Access management

Yandex.Cloud users can only perform operations on resources that are permitted under the roles assigned to them. If a user doesn't have any roles assigned, almost all operations are forbidden.

To allow access to resources in the Yandex Monitoring service, assign the required roles to the user from the list below. Roles can currently only be assigned to parent resources (folders or clouds), whose roles are inherited by nested resources.

Note

For more information about role inheritance, see Inheritance of access rights in the Yandex Resource Manager documentation.

Assigning roles

To assign a role to a user:

  1. Open the Access management page for the selected cloud. If necessary, switch to another cloud.

  2. Select the user to assign the role to, click image, and choose Configure roles.

  3. To add a cloud role, click image in the Roles for cloud section.

    To add a folder role, select the folder and click Assign role in the Roles in folders section.

  4. Choose a role from the list.

Roles

The list below shows all roles that are considered when verifying access rights in the Yandex Monitoring service.

Service roles

Service roles are roles that allow access to the resources of a particular service.

resource-manager.clouds.member

When a new user is added to the cloud, they are automatically assigned the role of cloud member: resource-manager.clouds.member.

Everyone needs this role to access the cloud resources, except the cloud owners and service accounts.

This role alone does not give you the right to perform any operations and is only used in combination with other roles, such as admin, editor, or viewer.

Important

To enable a user to work in the cloud through the management console, assign them the resource-manager.clouds.member and viewer roles for the cloud. If you assign only the cloud member role for the cloud and other roles for the nested resources, the user will only be able to perform resource operations using the API or CLI.

resource-manager.clouds.owner

Theresource-manager.clouds.owner is assigned for the cloud and makes the user the owner of the cloud. The owner can perform any operation with the cloud and its resources.

Only the cloud owner can assign users the resource-manager.clouds.owner role.

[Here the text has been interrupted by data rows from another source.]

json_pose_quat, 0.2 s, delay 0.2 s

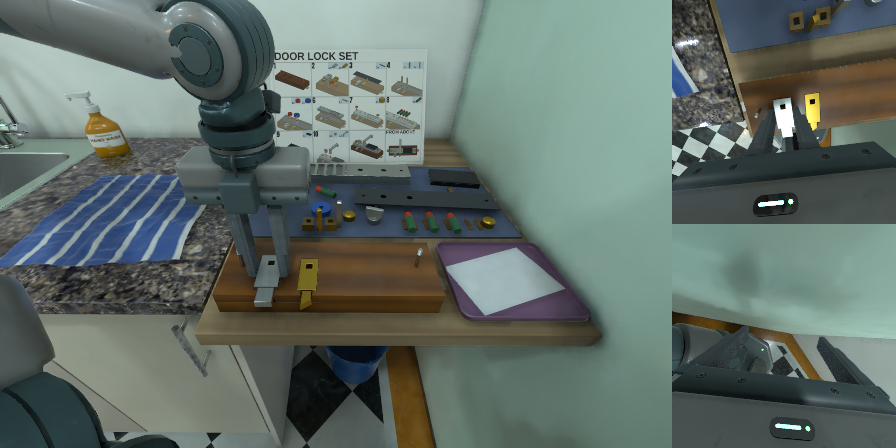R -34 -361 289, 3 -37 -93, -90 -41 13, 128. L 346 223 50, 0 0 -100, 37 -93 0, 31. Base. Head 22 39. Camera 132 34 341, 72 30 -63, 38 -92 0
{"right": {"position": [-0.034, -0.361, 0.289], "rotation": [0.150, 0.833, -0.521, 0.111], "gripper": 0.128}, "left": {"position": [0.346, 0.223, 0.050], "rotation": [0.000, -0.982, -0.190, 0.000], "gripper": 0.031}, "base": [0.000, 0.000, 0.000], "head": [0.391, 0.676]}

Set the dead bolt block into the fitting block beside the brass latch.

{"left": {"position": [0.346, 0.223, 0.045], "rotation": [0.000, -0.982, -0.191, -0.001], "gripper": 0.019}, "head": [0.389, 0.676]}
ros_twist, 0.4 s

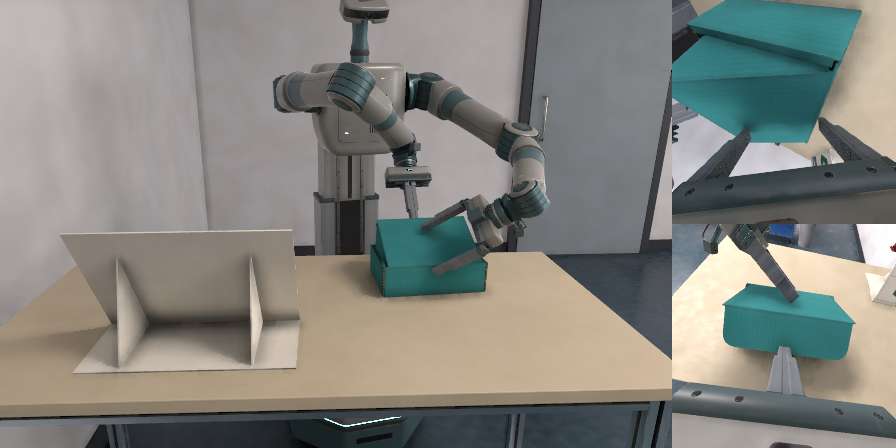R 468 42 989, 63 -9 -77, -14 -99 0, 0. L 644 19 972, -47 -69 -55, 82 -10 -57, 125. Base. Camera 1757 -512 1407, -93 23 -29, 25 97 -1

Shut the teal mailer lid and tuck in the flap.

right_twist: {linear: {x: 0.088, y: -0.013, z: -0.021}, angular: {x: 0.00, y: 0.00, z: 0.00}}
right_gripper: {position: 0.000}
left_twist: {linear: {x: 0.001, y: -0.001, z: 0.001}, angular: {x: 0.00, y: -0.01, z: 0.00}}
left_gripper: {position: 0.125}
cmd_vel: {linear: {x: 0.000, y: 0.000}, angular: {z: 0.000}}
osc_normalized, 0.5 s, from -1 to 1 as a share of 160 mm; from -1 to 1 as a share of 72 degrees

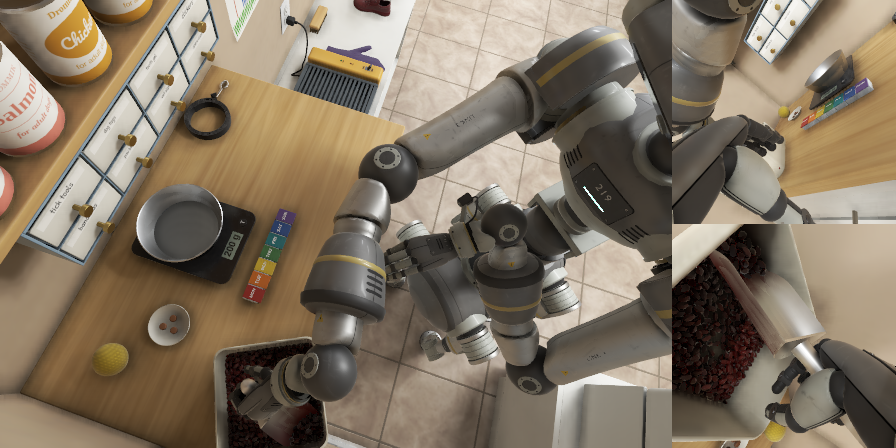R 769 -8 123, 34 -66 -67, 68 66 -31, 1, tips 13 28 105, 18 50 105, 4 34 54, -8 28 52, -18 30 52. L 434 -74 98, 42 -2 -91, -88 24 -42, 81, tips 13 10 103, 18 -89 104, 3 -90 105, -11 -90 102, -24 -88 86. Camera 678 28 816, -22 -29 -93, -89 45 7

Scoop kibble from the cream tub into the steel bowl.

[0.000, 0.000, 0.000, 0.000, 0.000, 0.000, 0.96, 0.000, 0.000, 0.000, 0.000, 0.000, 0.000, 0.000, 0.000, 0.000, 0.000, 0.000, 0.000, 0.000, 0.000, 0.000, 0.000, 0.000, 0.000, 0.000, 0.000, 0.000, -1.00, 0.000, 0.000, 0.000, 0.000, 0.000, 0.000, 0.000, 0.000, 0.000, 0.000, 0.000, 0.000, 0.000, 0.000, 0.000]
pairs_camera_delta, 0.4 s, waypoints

A cloud must have at least one owner. The sole owner of a cloud may not give up this role.

Primitive roles

You can assign primitive roles to any resource in any service.

viewer

Users with the viewer role can view created dashboards and widgets, as well as written metrics.

editor

Users with the editor role can create dashboards and widgets, as well as write metrics.

In addition, the editor role includes all permissions of the viewer role.

admin

Users with the admin role can create dashboards and widgets, as well as write metrics.

In addition, the admin role includes all permissions of the editor role.